When the pixel driving voltage ELVDD is changed or varied for each mode, the switching element 155 for measuring the analog-to-digital converter input voltage may be connected between the shunt resistor 154 and the analog-to-digital converter 156 . The switching element 155 can be changed at the contact point between the classification resistor 154 and the input terminal of the ADC under the control of the timing controller 130 .

As shown in FIGS. 15A to 15C, the shunt resistor 154 includes a high-potential shunt resistor 154a connected between the pixel driving voltage ELVDD and the load, and a low-potential shunt resistor 154a connected between the load and the ground voltage GND. device 154d. The load may be a sensing target block BL in sensing mode.

The switching element 155 can connect the pixel driving voltage ELVDD and the ground voltage to the first and second output terminals of the ADC 156 , as shown in FIG. 15A . Therefore, the timing controller 130 can determine the range of the pixel driving voltage ELVDD and the input voltage of the analog-to-digital converter. When the voltage difference across the first shunt resistor 154a is within the range of the input voltage of the analog-to-digital converter 156, the timing controller 130 controls the switching element 155 to connect the first shunt resistor 154a to the analog-to-digital converter 156 The first and second input terminals of , as shown in Figure 15B. On the other hand, when the pixel driving voltage ELVDD rises and an overflow voltage exceeding the input voltage range of the analog-to-digital converter 156 is applied to the analog-to-digital converter 156, the timing controller 130 can control the switching element 155 to switch the second shunt resistor The device 154d is connected to the first and second input ends of the analog-to-digital converter 156 .

The purpose achieved by the present disclosure, the significance of achieving multiple purposes, and the effects of the present disclosure stated above do not specify the necessary features of the claim, and the scope of the claim is not limited by the disclosure of the present disclosure.

Even though multiple embodiments of the present disclosure are described in more detail with reference to the accompanying drawings, the present disclosure is not limited by the foregoing and can be implemented in various forms without departing from the technical concept of the present disclosure. Therefore, the various embodiments disclosed in the present disclosure are provided for the purpose of illustration only and are not intended to limit the technical concept of the present disclosure.
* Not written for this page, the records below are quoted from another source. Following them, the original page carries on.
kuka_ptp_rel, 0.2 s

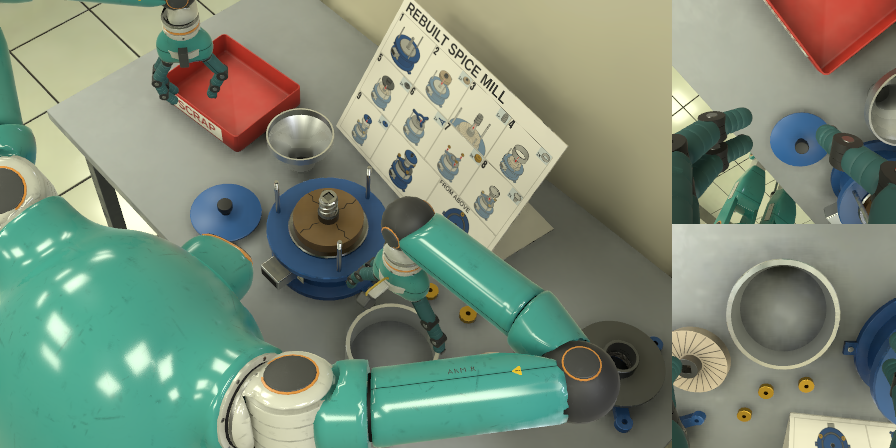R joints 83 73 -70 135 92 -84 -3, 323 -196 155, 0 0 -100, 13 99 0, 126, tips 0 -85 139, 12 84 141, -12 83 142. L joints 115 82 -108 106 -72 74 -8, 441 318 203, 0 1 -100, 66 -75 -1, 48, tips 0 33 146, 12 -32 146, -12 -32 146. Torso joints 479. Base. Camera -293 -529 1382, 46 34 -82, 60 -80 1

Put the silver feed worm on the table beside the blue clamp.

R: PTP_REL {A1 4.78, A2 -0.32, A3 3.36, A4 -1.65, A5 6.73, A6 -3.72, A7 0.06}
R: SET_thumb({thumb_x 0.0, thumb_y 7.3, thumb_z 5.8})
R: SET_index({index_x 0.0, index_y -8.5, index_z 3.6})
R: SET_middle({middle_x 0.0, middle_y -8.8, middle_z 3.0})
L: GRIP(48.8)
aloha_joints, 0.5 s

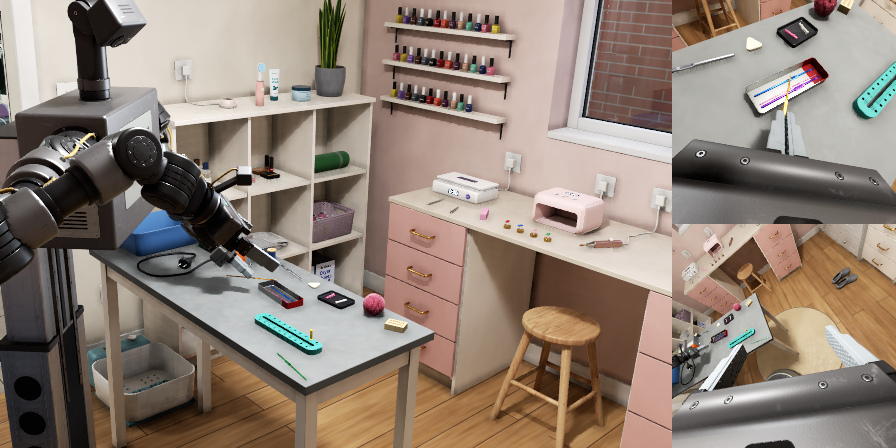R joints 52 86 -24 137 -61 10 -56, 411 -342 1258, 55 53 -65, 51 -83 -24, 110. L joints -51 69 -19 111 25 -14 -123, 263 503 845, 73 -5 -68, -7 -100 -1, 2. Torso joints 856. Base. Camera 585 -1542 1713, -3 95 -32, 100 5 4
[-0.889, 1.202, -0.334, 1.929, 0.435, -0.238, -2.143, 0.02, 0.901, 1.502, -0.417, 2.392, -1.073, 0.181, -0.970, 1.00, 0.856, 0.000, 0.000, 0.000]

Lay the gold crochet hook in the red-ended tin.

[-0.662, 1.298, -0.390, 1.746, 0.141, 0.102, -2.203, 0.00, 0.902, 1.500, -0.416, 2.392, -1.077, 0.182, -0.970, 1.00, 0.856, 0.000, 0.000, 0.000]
The scope of the technical concept of the present disclosure is not limited to the above. Therefore, it should be understood that the various embodiments described above are illustrative in all aspects and not restrictive of the present disclosure. The protection scope of the present disclosure should be interpreted based on the following multiple claims, and all technical concepts in the scope equivalent to the above should be interpreted as falling within the scope of the present disclosure.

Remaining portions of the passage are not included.